WLTK
- New Market, Virginia; United States;
- Broadcast area: Harrisonburg, Virginia; Staunton, Virginia;
- Frequency: 102.9 MHz
- Branding: K-Love

Programming
- Format: Contemporary Christian
- Network: K-Love

Ownership
- Owner: Educational Media Foundation
- Sister stations: WBTX; WNLR;

History
- First air date: 1997
- Former call signs: WEZI (1993–1997); WBHB-FM (1997–2001);
- Former frequencies: 103.3 MHz (1997–2012)

Technical information
- Licensing authority: FCC
- Facility ID: 12600
- Class: A
- Power: 2,050 watts
- HAAT: 169 meters (554 ft)
- Transmitter coordinates: 38°36′30.4″N 78°54′8″W﻿ / ﻿38.608444°N 78.90222°W

Links
- Public license information: Public file; LMS;
- Webcast: Listen live
- Website: www.klove.com

= WLTK =

WLTK (102.9 FM) is a contemporary Christian formatted broadcast radio station licensed to New Market, Virginia, serving the Harrisonburg/Staunton area. WLTK is owned and operated by Educational Media Foundation.

==History==
Originally starting on the 103.3 FM frequency, the station first took the call sign WEZI on September 15, 1993, and officially launched in 1997 with a light adult contemporary format, branded as "EZ 103".

On November 7, 1997, WEZI switched its call sign to WBHB-FM and changed the format to oldies, branded as "Bob 103.3", and later went by "B-103.3"

On August 8, 2001, WBHB-FM swapped call signs and formats with WLTK (96.1 FM), becoming a Contemporary Christian format, branded as "Light 103.3" before changing to "X103 The Cross" in 2004. WBHB-FM remained on 96.1 FM until February 7, 2005, when the WBHB-FM callsign and oldies format moved to 105.1 FM as part of a frequency swap that also moved WJDV from 105.1 FM to 96.1 FM.
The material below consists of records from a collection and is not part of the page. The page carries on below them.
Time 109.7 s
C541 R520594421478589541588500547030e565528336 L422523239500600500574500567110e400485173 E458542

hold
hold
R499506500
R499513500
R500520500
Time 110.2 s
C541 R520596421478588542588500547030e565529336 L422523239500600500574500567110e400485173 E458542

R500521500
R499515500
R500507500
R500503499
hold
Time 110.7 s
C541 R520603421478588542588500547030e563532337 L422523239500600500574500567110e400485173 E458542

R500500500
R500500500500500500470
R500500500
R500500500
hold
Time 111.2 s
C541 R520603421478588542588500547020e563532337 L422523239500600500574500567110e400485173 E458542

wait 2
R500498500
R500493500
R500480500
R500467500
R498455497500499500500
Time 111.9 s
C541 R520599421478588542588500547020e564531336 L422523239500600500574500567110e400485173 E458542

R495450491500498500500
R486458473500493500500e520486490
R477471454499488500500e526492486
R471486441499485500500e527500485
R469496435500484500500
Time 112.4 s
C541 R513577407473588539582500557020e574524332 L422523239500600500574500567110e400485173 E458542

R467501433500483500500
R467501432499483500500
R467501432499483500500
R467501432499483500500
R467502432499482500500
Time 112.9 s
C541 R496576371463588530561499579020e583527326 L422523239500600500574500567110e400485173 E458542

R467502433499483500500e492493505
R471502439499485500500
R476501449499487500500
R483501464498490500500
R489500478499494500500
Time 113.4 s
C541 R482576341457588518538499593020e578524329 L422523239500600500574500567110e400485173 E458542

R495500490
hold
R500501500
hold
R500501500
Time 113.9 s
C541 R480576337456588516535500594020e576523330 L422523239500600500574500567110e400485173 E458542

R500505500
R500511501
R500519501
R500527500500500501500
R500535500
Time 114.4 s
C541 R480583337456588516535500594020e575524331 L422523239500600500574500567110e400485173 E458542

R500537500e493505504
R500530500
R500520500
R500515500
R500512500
On February 1, 2010, WLTK dropped its "X103 The Cross" format and began broadcasting the K-Love music service, though it continued to be locally owned.

On June 15, 2012, the owners of WLTK applied for and were granted a new broadcast license moving it from 103.3 to 102.9, but from the same location and tower, at the same power and over the same coverage area as previously. This move allowed a new broadcast station to launch on 103.3 from Wardensville, West Virginia. On June 19, 2012, WLTK officially switched frequencies from 103.3 to 102.9.

On May 1, 2017, Massanutten Broadcasting Company, Inc. sold WLTK to K-Love's parent entity, Educational Media Foundation, for $600,000.